Платон. Его гештальт - [46]

Шрифт
Интервал

Как говорящий устами человека голос божественного бытия, Сократ является для культа идей таким же вождем, а для устремленного вверх взгляда — таким же гештальтом, что и Христос для христианства или Мухаммед для ислама; ведь культ даже в самой утонченной своей форме предполагает некую человеческую реальность, и без нее, скажем, с помощью одних лишь образов фантазии, он никогда не сможет утвердиться и получить достаточную силу. Поздний греческий культ героев в его наиболее простой форме, обходившийся без подлинной героизации, без расширения человеческого качества за пределы данной величины, довольствуется всего лишь признанием реальности прекрасного в человеке; таковы чествования побитых камнями фокейцев в Агилле, а также состязания в честь Мильтиада, Брасида и Леонида. Однако такие турниры, пожалуй, лишь закрепляли за людьми право называться героями и чествовали их как героев, но вовсе не расширяли человеческую реальность до героической; ведь в обычном культе героев отсутствовало религиозное превознесение и героизация конкретной фигуры, он лишь объяснял, почему ей уготовано блаженство, сохранял, будучи исключительно более возвышенным продолжением культа предков, общепринятые формы последнего и в силу того, что подобного рода чествования устраивались слишком часто и в эпоху упадка уже никак не возвышали тех, кому воздавались почести, над теми, кто ушел из мира более привычным способом, все больше утрачивал внутреннее стремление к подлинной героизации. Поэтому мы и не можем ожидать, чтобы в среде такого общества произошло возвеличение образа Сократа, как оно видно у Платона, и, коснувшись его, хотели лишь подкрепить примером свое утверждение, что всякий культ нуждается в возвышенной человеческой реальности, в сердцевине, источающей действительно живую кровь, и что в своей культовой форме платоновская идея основывается на аристократическом, обновляющем человеческую меру величии Сократа.
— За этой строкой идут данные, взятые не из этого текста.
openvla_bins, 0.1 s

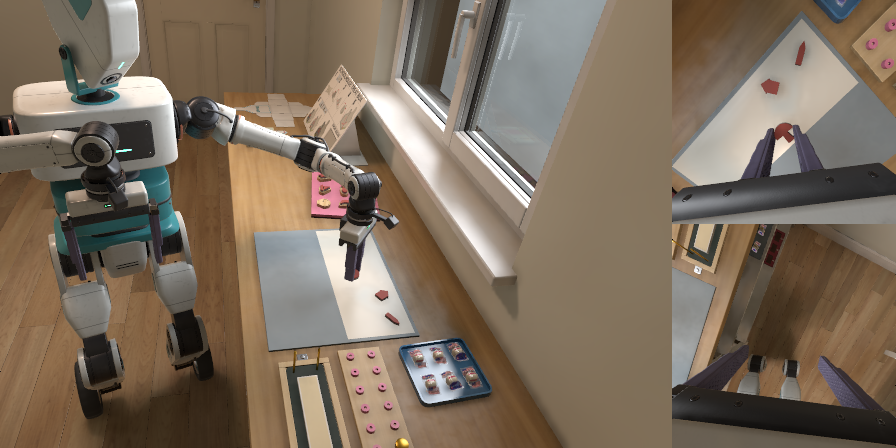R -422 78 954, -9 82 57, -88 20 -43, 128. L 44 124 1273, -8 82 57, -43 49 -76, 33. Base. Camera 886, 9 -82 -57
Героизация Сократа проистекает не из культа, потому что ей самой еще только предстоит оживить его, пронизав своими лучами, а значит, ее нужно предпослать как первичную; она мифична по своей форме и следует из мифа, — и только опираясь на него, культ может подняться до жизни и вечности. Таким образом, потребность в человеческой реальности не менее, чем для культа, актуальна и для мифа; чтобы из мифа вырос культ, миф сам должен быть реальностью, должен быть действительно пережит, а не сочинен и не выдуман.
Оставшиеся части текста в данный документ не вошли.